I felt severe tightness and pain before I could see the cords, so if you weren't already experiencing that, I bet the aggressive manipulation did set it off. A friend of mine who is a physical therapist really warned me to be gentle with cording. She said don't push yourself too much with stretches and back off when it hurts. Apparently, cording is related to inflammation. It's not like muscle tightness or something that you just power through. The PT should be treating it like they treat a nerve problem, not a muscle problem.

Supposedly, many cases of cording spontaneously resolve, and I know that my Frankenarm (as I not-so-affectionately call it) has gotten a lot better pretty much on it's own (I've only been to 1 PT session due to the holidays & other wound complications). And my cording, pain, and range of motion was REALLY bad. I couldn't even straighten my arm for over a month. And I seriously considered throwing a party when I could actually shave my underarm on that side. So even if it's bad now, it can get better.

I think the key is to give your body a rest and allow the inflammation to heal.

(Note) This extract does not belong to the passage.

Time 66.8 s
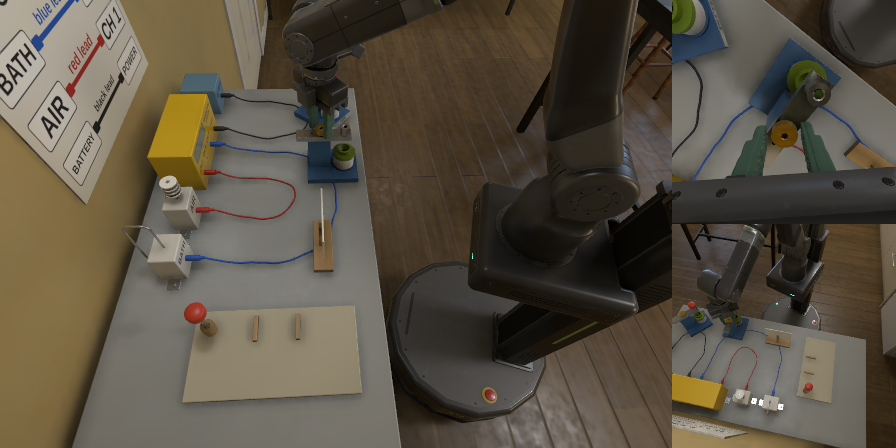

Fightingirl!!! Sorry to see you here as well as in the Jan group, but glad I can give you some thoughts on my experience. I had cording from my armpit down my arm almost from day one after my lupecomy in Dec, as well as some very severe nerve pain along my upper lat. My surgeon put me into PT with a lymphodema PT (trained just for this type of thing) and it was so very helpful.... cording is caused by the swelling, so lymphodema massage and exercises as well as massage of the cord itself made a huge difference over the month between my surgieries. She also gave me small exercises I could do at home to slowly work the cord and gain mobility. The cord was nearly eliminated before I went into second surgery and my mobility is so much better. I will also admit that a friend shared a joint with me one afternoon, and that had a very noticilble and positive impact on the cord . When I mentioned it to my PT she said that was not surprising, as the relaxing properties of cannibus often have that effect. It is a terrible thing to have to deal with given everything else; but it is something that a little attention can correct so there is good news ahead. Good luck-- push for a properly tra

dcbc, I'm going to call my surgeon today to see if she can recommend PT. Also, I will totally try the pot...would never have thought of that...been on the anxiety medicines since surgery and pain pills right after so have not been wanting to put anything else in my system but curious to see if it works. Thank you for the advice!

lisabekind, so sorry...this cording pain stinks!! Mine is definitely not numb...it was right after surgery for a few days but now I just have pain when I move my arm certain ways. Getting clothes over my head is tricky! I have pain from my armpit to my elbow that is actually very tender to the touch rather than numb. Hopefully it goes away soon for bot of us!